Lo del dirigente socialista ya me parece de traca. Si empezamos así, quiero que me pida perdón todo gobernante que ha insultado mi inteligencia, que me ha mentido, que me ha ninguneado, que me ha vilipendiado profesionalmente, que me ha exprimido fiscalmente, que ha metido a mi patria (porque en ella nació mi padre) en una guerra. También quiero que me pida perdón el arquitecto de muchas casas en las que he vivido, las mujeres que no me han hecho ni puñetero caso a lo largo de mi vida y se fueron con el de la moto (es metáfora), el fabricante de móviles que duran sólo dos años, las empresas de gas y electricidad que me cobran tanto por algo tan necesario. Quiero que me pida perdón el camarero que miró fugazmente las tetas de mi novia aquella noche veraniega en la que se escotó como le pareció más oportuno. Y quiero que ella me pida perdón por no escotarse más a menudo. Quiero que me pidan perdón los médicos que no han podido salvar de la muerte a mis familiares ya fallecidos. Quiero que me pidan perdón los amigos que no me han llamado los fines de semana que yo he necesitado y ellos estaban en otras cosas…
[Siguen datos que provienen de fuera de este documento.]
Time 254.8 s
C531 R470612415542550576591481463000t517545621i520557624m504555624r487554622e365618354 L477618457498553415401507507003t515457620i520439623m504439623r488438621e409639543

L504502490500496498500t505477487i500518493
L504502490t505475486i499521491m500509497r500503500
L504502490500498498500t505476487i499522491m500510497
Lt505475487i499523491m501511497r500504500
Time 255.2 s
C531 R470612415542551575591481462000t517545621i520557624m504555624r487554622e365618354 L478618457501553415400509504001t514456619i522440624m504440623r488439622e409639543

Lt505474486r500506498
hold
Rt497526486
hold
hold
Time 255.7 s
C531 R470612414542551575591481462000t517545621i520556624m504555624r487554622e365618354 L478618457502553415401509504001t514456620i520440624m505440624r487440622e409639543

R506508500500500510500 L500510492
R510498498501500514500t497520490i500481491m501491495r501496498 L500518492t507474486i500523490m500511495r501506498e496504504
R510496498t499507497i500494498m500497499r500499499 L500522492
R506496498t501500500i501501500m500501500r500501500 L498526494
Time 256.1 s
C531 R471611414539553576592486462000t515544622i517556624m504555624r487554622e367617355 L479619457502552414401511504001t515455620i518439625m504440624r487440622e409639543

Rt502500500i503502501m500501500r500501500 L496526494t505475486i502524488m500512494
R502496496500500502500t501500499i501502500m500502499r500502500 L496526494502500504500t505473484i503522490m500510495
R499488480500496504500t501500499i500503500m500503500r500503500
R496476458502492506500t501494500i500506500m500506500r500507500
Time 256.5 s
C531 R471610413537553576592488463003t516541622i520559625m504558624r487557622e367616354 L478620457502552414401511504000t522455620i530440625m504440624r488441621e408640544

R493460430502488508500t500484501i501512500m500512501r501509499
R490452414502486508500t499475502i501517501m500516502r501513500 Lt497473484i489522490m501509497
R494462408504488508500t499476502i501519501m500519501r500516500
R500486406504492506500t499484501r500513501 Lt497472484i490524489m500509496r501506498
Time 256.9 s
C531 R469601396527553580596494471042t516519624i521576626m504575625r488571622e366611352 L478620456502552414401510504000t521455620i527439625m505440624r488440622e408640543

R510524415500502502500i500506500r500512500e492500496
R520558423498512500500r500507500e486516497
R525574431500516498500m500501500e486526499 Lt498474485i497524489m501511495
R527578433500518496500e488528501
Si os da la risa por el último párrafo, a mí más. Creo que pedir perdón es necesario y es liberador, aún más para el que lo hace que para quien lo recibe. Pero ha de ser proporcionado y realista; de lo contrario es una comedia, una parodia del entendimiento universal y una cesión intolerable de nuestra libertad frente a la caterva infinita de los que se ofenden por nada. En ese caso, qué le vamos a hacer: oféndase. En los demás, hagámoslo, pidamos disculpas, hemos sido torpes y, como dijo aquél en Con faldas y a lo loco, nadie es perfecto.